Based on the previously characterized band structure obtained via UPS, a photocathode device was constructed using the architecture FTO/AgBiS2/CdS/TiO2/Pt, representing the first integration of AgBiS2 into a full photocathode design. In this multilayer structure, the CdS layer functions as a conventional buffer layer, the TiO2 layer acts as an electron transport layer, and the Pt layer serves as a hydrogen evolution co-catalyst. This device configuration has been widely adopted in chalcogenide-based photocathodes because of its proven efficacy in facilitating charge separation and promoting catalytic activity.43–50 CdS, TiO2, and Pt layers were sequentially deposited on the AgBiS2 photoabsorbing layer via chemical bath deposition (CBD), atomic layer deposition (ALD), and ion sputtering, respectively.
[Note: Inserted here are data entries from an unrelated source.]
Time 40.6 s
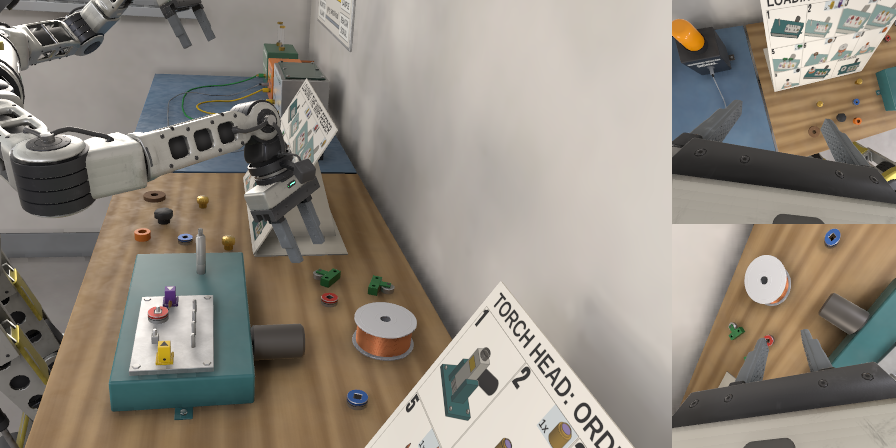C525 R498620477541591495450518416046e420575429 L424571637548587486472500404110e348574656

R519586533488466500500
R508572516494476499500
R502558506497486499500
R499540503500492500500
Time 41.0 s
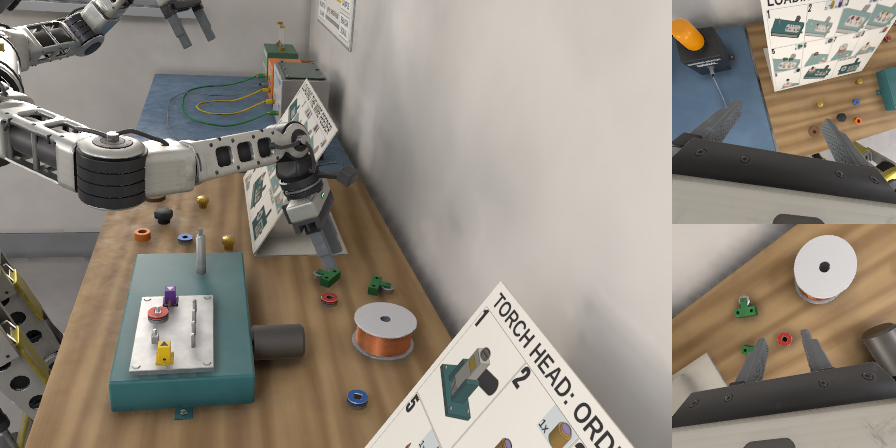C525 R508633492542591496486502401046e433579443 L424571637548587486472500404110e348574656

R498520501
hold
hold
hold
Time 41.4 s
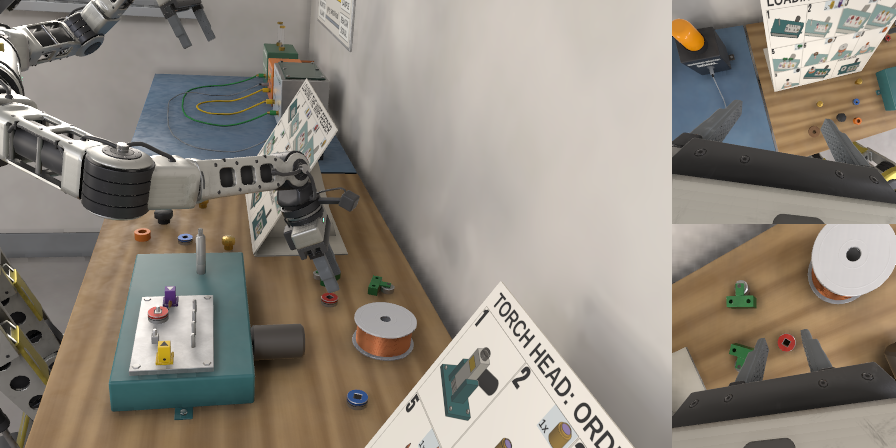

PEC performance was evaluated using linear sweep voltammetry (LSV) in a three-electrode setup under simulated solar illumination (AM 1.5 G) in a K-Pi buffer electrolyte at neutral pH. To mitigate undesirable dark current arising from insufficient passivation and direct electrical contact between the Pt cocatalyst and the conductive FTO substrate, an ultrathin (∼1 nm) TiO2 interlayer was introduced between AgBiS2 and CdS buffer layers. This nanometric barrier facilitated electron tunneling while simultaneously providing physical passivation to reduce interfacial recombination and electrical leakage. Moreover, the interlayer was expected to suppress Cd diffusion during chemical bath deposition and protect the AgBiS2 surface from alkaline-induced degradation. Interfacial passivation layers such as TiO2 have been widely adopted in various photoelectronic architectures to enhance both chemical robustness and carrier selectivity.51 In the present context, this strategy plays a crucial role in maintaining the structural and functional integrity of devices.
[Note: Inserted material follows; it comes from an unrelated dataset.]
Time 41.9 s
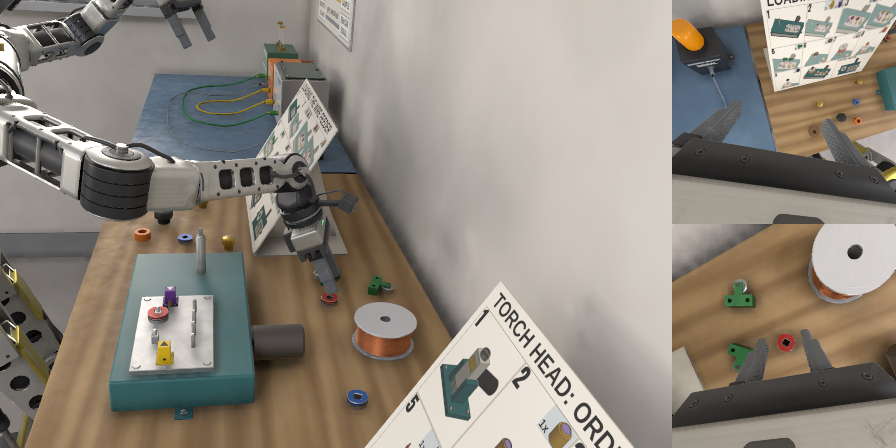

A schematic of the photocathode structure is shown in Fig. 5a. A cross-sectional SEM image of the completed stack (Fig. 5b) clearly distinguishes AgBiS2 (∼70 nm) deposited under the DTC36, CdS (∼50 nm), and TiO2 (∼70 nm) layers. Because of its ultrathin thickness (∼1 nm), the TiO2 interlayer located between AgBiS2 and CdS was not visually resolved in the image. As shown in the J–V curves in Fig. 5d, devices fabricated without the TiO2 interlayer displayed a continuously increasing dark current, indicative of parasitic current paths. In contrast, devices incorporating the interlayer exhibited a suppressed dark current, underscoring the efficacy of the TiO2 layer in passivating interfacial leakage. Increasing the TiO2 interlayer thickness from 0 nm to 2.5 nm led to progressively poorer CdS deposition with the films exhibiting rough and discontinuous coverage due to weak adhesion between CdS and the underlying oxide surface (Fig. S11). This morphological deterioration hindered the formation of a uniform buffer layer and consequently limited the proper operation of the photoelectrode. The corresponding photoelectrochemical J–V curves in Fig. S12 also show a pronounced decrease in photocurrent density with increasing TiO2 thickness, confirming that too thick interlayer impedes carrier transport across the interface. Therefore, the 1 nm TiO2 interlayer used in this work represents an experimentally optimized thickness that achieves a balance between surface passivation and efficient carrier extraction. To investigate the origin of this dark current, XRD and XPS depth profiling were employed to assess the structural integrity and elemental diffusion before and after CdS deposition. In the XRD spectra (Fig. S11), only peaks corresponding to the substrate and cubic AgBiS2 were detected, with no discernible reflections from CdS, presumably because of the low crystallinity or amorphous nature of the CBD-deposited CdS layer.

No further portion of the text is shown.